During the implementation of the commit optimization, the most challenging issue we encountered was the single-shard read optimization. In PolarDB for Xscale (PolarDB-X), if an autocommit read statement touches only one data shard, we skip obtaining a snapshot_gcn from the global meta service (GMS) and instead use that shard's max_gcn as the read's snapshot_gcn. The max_gcn is the largest global commit number (GCN) the data node (DN) has observed, and can be elevated by other transactions' snapshot_gcn and commit_gcn values. This optimization eliminates one RTT to the GMS and significantly improves single-shard read performance. Before the commit optimization, the visibility determination rules for single-shard reads were:

If a single-shard read encounters an active, uncommitted transaction, that transaction is invisible.
If the read encounters a transaction in the PREPARE phase, the read is blocked until the transaction reaches COMMIT, then determines visibility by comparing GCNs.
If the read encounters a COMMIT transaction and the read's snapshot_gcn is less than the transaction's commit_gcn, the transaction is invisible.
If the read encounters a COMMIT transaction and the read's snapshot_gcn is equal to the transaction's commit_gcn, the transaction is visible. This is because the commit_gcn is obtained from the GMS and delivered to the DN during XA COMMIT, whereas the read's snapshot_gcn (derived from the DN's max_gcn) would have been observed only after that commit.
If the read encounters a COMMIT transaction and the read's snapshot_gcn is greater than the transaction's commit_gcn, the transaction is visible.

These rules ensured that single-shard reads preserved both snapshot isolation and external consistency.

After the commit optimization is introduced, however, visibility determination for single-shard reads becomes more complex. Under the new flow, a transaction's final commit_gcn may itself be derived from a DN's max_gcn, just like a single-shard read's snapshot_gcn. When a single-shard read's snapshot_gcn equals a write transaction's commit_gcn, the guarantee that "the single-shard read occurred after the commit" no longer necessarily holds. Consequently, we can no longer unconditionally treat equality as visibility.

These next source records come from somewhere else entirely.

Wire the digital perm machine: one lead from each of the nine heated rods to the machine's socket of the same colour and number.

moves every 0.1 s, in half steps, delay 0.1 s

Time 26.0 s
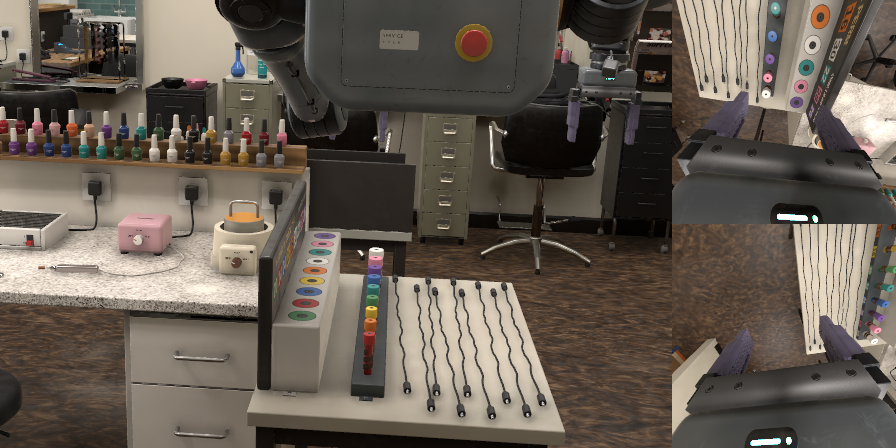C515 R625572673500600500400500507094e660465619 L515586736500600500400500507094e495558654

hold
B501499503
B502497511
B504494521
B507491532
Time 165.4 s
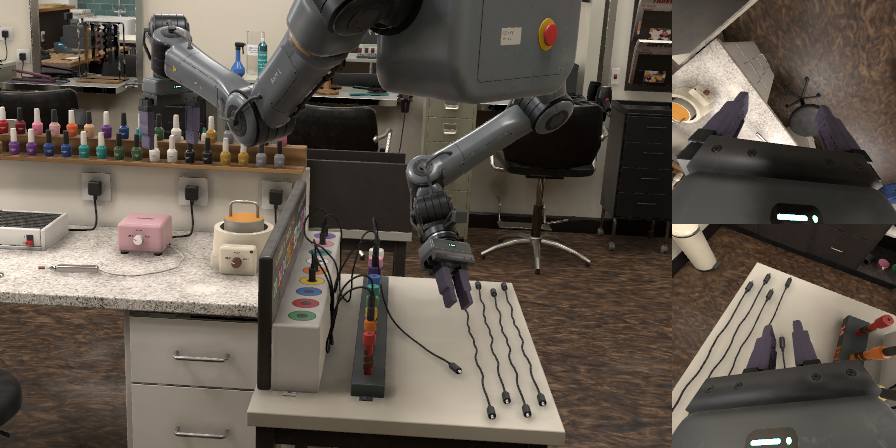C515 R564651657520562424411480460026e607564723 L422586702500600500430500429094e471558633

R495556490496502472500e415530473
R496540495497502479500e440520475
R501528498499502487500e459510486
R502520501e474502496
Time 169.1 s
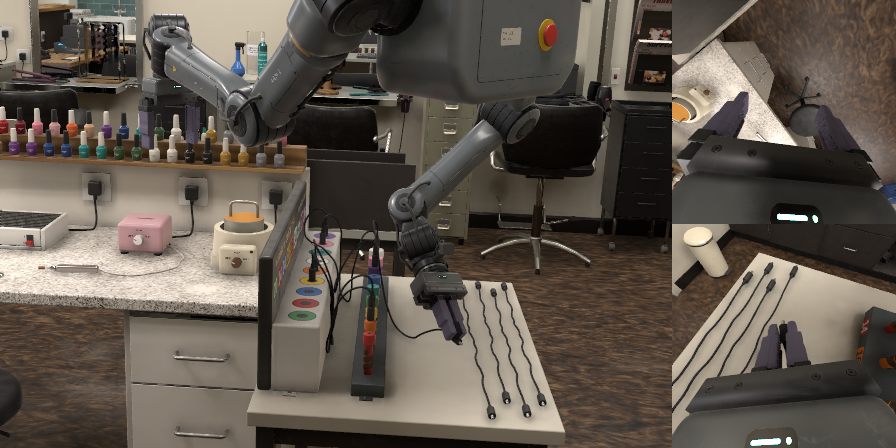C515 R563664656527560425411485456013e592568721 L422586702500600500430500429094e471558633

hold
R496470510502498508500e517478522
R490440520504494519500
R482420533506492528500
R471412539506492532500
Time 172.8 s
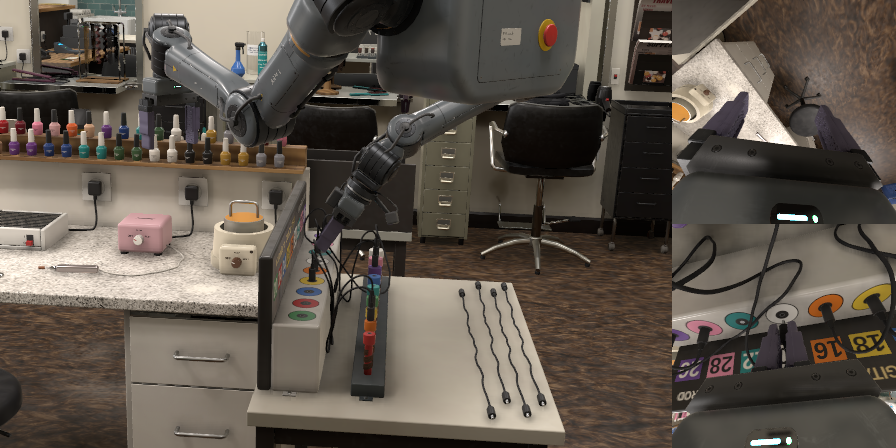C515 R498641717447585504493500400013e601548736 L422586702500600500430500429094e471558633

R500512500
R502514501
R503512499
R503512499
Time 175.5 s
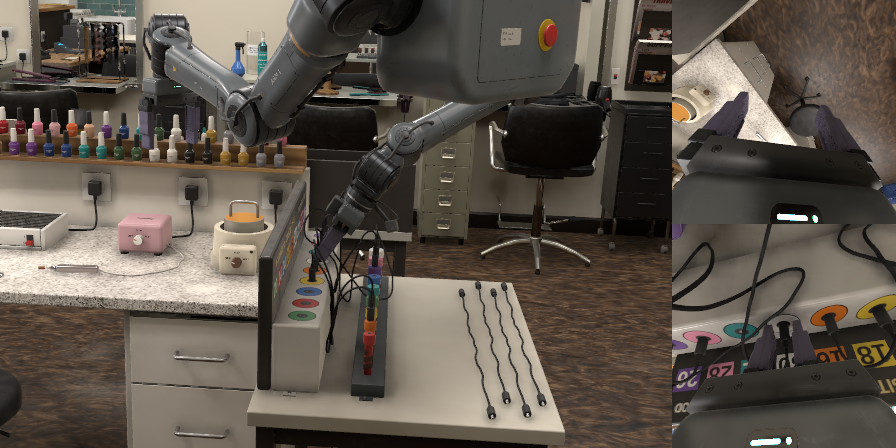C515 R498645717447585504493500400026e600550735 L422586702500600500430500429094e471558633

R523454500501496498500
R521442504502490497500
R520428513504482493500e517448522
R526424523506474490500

A single-shard read might first see the write as active and thus treat it as invisible, and later observe it as committed with the same commit_gcn and treat it as visible. The following diagram illustrates this scenario.

Can we simply treat cases where the snapshot_gcn equals the commit_gcn as invisible? No. Doing so would violate read-after-write consistency. After a write transaction commits (the client has received the acknowledgment), a subsequent single-shard read may still obtain a snapshot_gcn equal to the write's commit_gcn. In that case the read must be able to see the write's updates and cannot simply treat it as invisible. To solve this, after the commit optimization is introduced, when a single-shard read encounters a commit-optimized transaction and finds that the snapshot_gcn equals the commit_gcn, the read falls back to the standard distributed read path: It obtains a snapshot_gcn from the timestamp oracle (TSO) and then performs the read.

This also answers the question from the previous article: Why can a normal distributed read safely treat a commit-optimized transaction as invisible when the snapshot_gcn equals the commit_gcn? According to the TSO's GCN generation rules, that equality can only occur if the distributed read started before the write began committing, so the read precedes the commit and should indeed consider the write invisible.

Now, if we were to make the final commit step asynchronous as well, what problem would arise? The answer is that it would break read-after-write consistency. The specific scenario is illustrated in the diagram below.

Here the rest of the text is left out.